La Jeunesse de Henri V

La Jeunesse de Henri V, comédie en trois actes et en prose, d'Alexandre Duval, 9 juin 1806.

Théâtre Français.

Titre :

Jeunesse de Henri V (la)

Genre

comédie

Nombre d'actes :

3

Vers / prose

en prose

Musique :

non

Date de création :

9 juin 1806

Théâtre :

Théâtre Français

Auteur(s) des paroles :

Alexandre Duval

Almanach des Muses 1807.

Un jeune prince, étourdi, amoureux par caprice, cherchant les aventures, déguisé une fois en matelot, arrêté comme voleur, mis en gage pour dix guinées, s'évadant ensuite comme coupable, reconnu enfin, et comblant de ses bienfaits tous les acteurs de cette comédie, tels sont les principaux incidens de la jeunesse de Henri V. Beaucoup de mouvement, de la gaîté, et des saillies heureuses lui ont mérité un succès complet.

Sur la page de titre de la brochure, Paris, Vente, 1806 :

La Jeunesse de Henri V, comédie en trois actes et en prose ; Par M. Alexandre Duval. Représentée sur le Théâtre-Français, le 9 juin 1806. Et à Saint-Cloud, devant Leurs Majestés Impériales et Royales, le 22 du même mois.
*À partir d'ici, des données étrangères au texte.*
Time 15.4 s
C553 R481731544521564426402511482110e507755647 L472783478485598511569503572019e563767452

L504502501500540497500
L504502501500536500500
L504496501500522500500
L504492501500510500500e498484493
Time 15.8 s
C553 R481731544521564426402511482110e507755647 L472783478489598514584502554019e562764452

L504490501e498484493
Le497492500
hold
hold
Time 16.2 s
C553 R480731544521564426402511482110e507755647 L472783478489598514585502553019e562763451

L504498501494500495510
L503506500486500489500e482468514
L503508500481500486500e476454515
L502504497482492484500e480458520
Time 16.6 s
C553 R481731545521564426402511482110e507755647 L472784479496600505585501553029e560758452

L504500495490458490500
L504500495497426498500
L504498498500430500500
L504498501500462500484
Courrier des spectacles, n° 3412 du 10 juin 1806, p. 2 :

Théâtre Français.

La première représentation de la Jeunesse de Henri Cinq a obtenu hier beaucoup de succès. C’est une comédie en prose dont le mérite consiste dans une suite continuelle de surprises et de quiproquo qui deviennent d'autant plus piquans, qu’il existe, ou du moins qu’il semble exister un contraste frappant entre les divers personnages. Il est curieux en effet de voir un jeune Prince courir la nuit les aventures, déguisé en matelot, faire dans une taverne de Londres une dépense énorme, être accusé, détenu, enfermé comme un frippon, enfin l'héritier présomptif de la couronne en gage chez un aubergiste pour dix-neuf guinées.

La chronique n’attribue pas l’aventure à Henri Cinq ; elle est plus moderne; c’est ce qui occasionne quelques anachronismes, que nous relèverons dans un article plus étendu sur cet ouvrage.
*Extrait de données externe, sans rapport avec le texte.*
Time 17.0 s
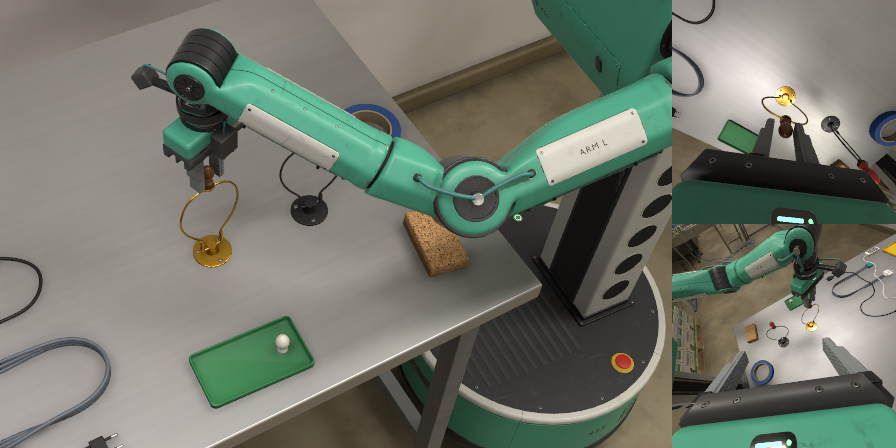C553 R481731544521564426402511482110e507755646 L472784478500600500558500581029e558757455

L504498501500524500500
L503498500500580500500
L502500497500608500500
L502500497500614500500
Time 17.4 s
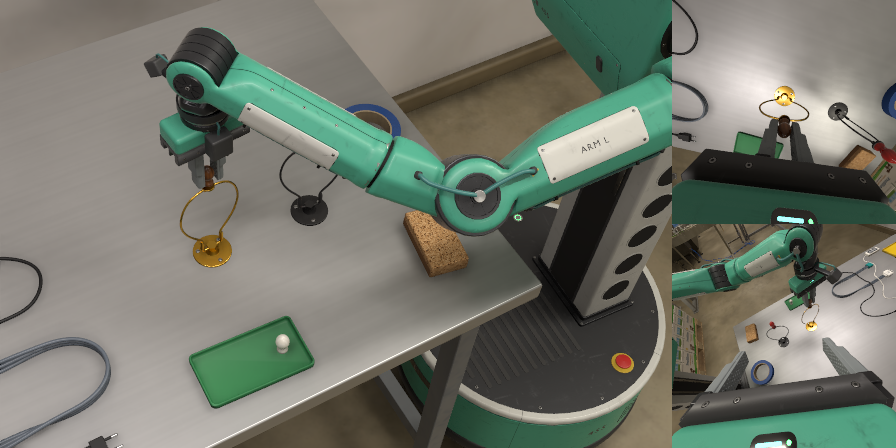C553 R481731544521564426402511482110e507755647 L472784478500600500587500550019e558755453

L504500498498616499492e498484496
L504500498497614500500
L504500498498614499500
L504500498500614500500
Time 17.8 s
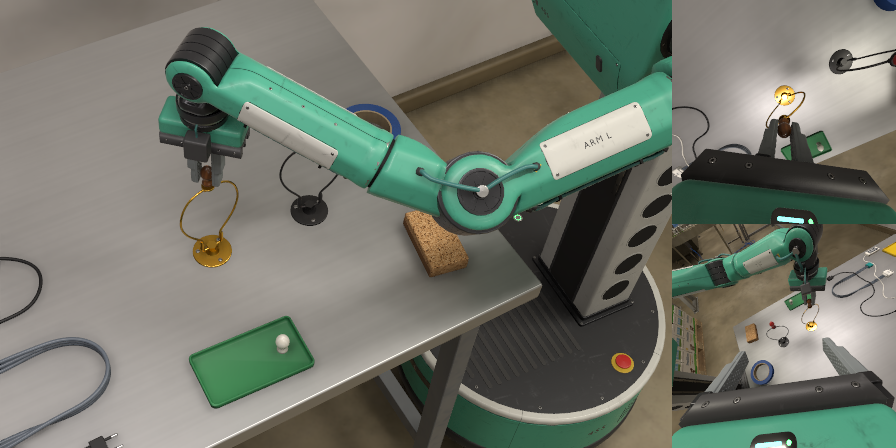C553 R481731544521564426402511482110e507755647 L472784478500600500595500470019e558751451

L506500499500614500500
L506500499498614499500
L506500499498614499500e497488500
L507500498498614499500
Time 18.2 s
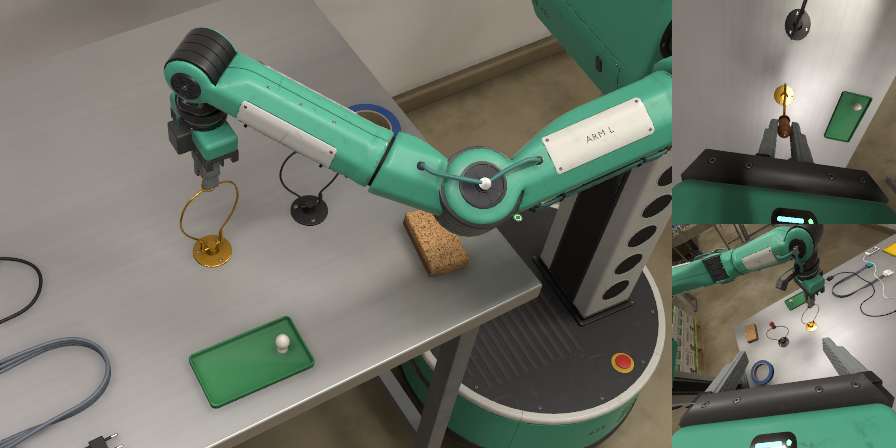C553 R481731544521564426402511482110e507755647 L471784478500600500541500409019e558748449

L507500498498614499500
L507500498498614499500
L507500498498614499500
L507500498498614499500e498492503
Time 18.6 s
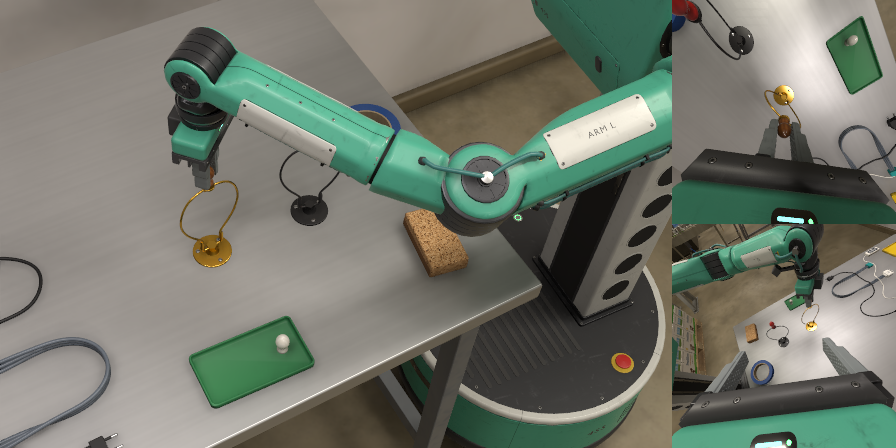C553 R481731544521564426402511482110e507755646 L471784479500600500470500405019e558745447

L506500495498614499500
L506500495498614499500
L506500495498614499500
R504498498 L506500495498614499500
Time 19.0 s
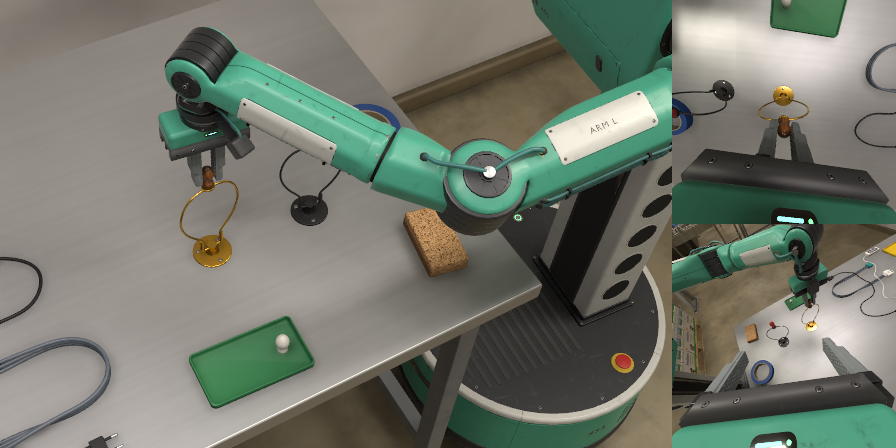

L’auteur a été unanimement demandé et appelé à grands cris sur la scène. C’est M. Duval, un de nos auteurs les plus féconds et les plus heureux.
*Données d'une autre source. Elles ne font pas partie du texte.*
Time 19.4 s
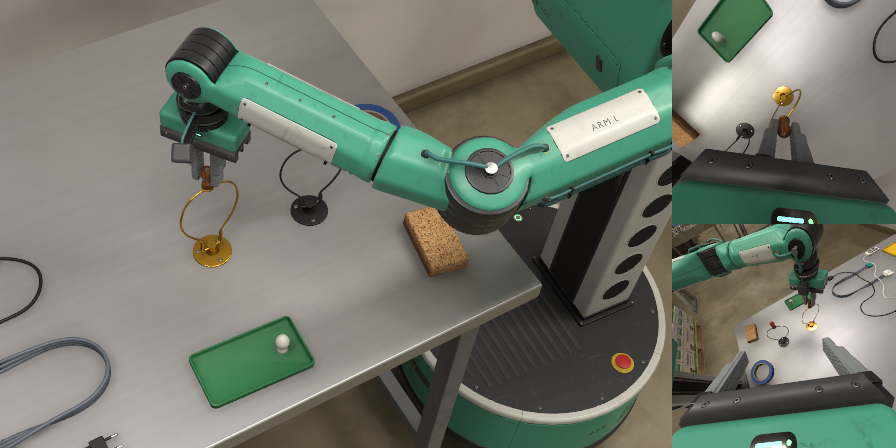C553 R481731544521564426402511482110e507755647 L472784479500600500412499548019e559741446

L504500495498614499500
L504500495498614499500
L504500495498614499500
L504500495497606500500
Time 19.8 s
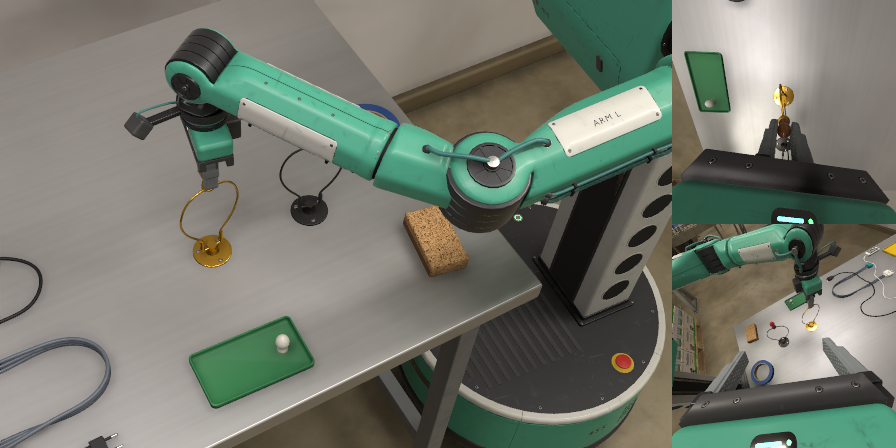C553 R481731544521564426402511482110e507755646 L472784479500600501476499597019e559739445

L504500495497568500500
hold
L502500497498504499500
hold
Courrier des spectacles, n° 3413 du 11 juin 1806, p. 2-3 :

[Après le court article du 10, un fort long article le 11. Un court rappel de la belle carrière de l’auteur, dont la pièce nouvelle ne fait que confirmer le talent, quelques critiques sont mis en balance avec quelques compliments, « des scènes bien écrites, un dialogue spirituel et gai », mais une baisse de qualité d’acte en acte (le troisième acte est presque vide), des longueurs, et à l’acte deux, on s’éloigne « du ton de la. bonne compagnie ». Comme promis la veille, le critique énumère ensuite une série d’anachronismes que le critique tient à dénoncer : ils risquent de donner un bien mauvais exemples aux théâtres de province, si le Théâtre-Français se permet de telles entorses à l’histoire. On arrive enfin au résumé de l’intrigue, présentée comme « très-amusante », même si la leçon donnée au futur Henri V est jugée « un peu leste ». Le critique a bien du mérite à raconter une histoire plutôt confuse, qui se réduit finalement à peu de choses (une jeune fille qui attire bien des soupirants, dont le prince, et une montre qu’Henri donne en gage pour échapper à la prison, puisqu'il n’a pas de quoi payer ses dépenses à la taverne). Comme toujours dans ce genre de pièces, tout s’arrange à la fin : la jeune Betty retrouve son bien aimé, et le prince retrouve sa montre. Après avoir dénoué tous les fils de l'intrigue, le critique n’a plus qu’à dire tout le bien qu’il pense des interprètes, qui sont tout de même « les premiers talens » du Théâtre-Français.]

Théâtre Français.

La Jeunesse de Henri Cinq.

Si cette comédie n’ajoute rien à la réputation de l’estimable auteur du Tyran domestique, des Projets de mariage, de Maison à vendre, et de plusieurs autres ouvrages recherchés à juste titre, elle ne peut que la confirmer d’une manière très-honorable. M. Duval a traité son sujet en homme habile, et si tout n’y est pas de même force, du moins y trouve-t-on des scènes bien écrites, un dialogue spirituel et gai, enfin une comédie fort amusante.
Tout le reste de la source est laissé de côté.